The darkness rose up within him to brush against my soul and I gave myself over to it. He supported my weight when my knees buckled. Something inside of me seemed to twist and turn as I felt him latch onto my soul. A slight tug pulled at the very core of my being but instead of fighting against it, I gave myself over to him as I relished in the feel of him within me again.

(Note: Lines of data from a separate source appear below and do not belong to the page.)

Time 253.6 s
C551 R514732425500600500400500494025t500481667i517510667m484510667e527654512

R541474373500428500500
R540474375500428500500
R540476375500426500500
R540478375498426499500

He pulled away abruptly and dropped his forehead against mine. His ragged breathing caused his shoulders and chest to heave, his hands eased their grip but he didn't release me. Threading his fingers through my hair, my body instinctively pressed closer to his as his mouth trailed over my cheeks. His breath was warm against the hollow of my throat as he buried his face there.

So vulnerable, I realized.

He'd always been so strong, so sure, and fast. However he was clinging to me like a squirrel clung to an acorn. I was his weakness. I was his downfall. I was the one that could push him over the thin precipice of control he maintained, the one that could make such a powerful man unbelievably weak. He never would have been injured if it hadn't been for me, he never would have left our makeshift room, and he never would have gone after those things alone if he hadn't been trying to protect me.

I knew in that instant that there wasn't anything I wouldn't give to him, even parts of my soul.

I bent my head to his and tenderly kissed the stitches on his cheek as I savored in his scent and lost myself to the feel of him. He shuddered as he lifted his head. His eyes were filled with black, but they didn't appear unseeing or enraged as they searched my face with reverence.

"Are you ok?" he demanded in a raspy voice.

"Yes."

"I didn't hurt you?"

"Never."

I smiled at him, but the tension didn't leave the chiseled planes of his face. His eyes slid closed before they opened to the clear onyx depths I knew and loved so well. "Never say never," he murmured.

"Cade..."

He didn't give me a chance to finish as he wrapped his arm around my waist and turned to face the other people crowded into the room. "Thank you."

Their expressions were wary as their eyes darted between the two of us. Please stay ok with this, I pleaded silently. I didn't know what Cade would do if they turned against him now but I knew that we would have to leave. We couldn't stay here when there was a possibility they would hurt him, or he would hurt them.

He stood proudly before me but I could sense the fatigue that still held tight to him. I rested my hand on his arm as I pressed closer against him.

Aiden cleared his throat as some of the astonishment faded from his face. "You're uh... welcome," he stammered.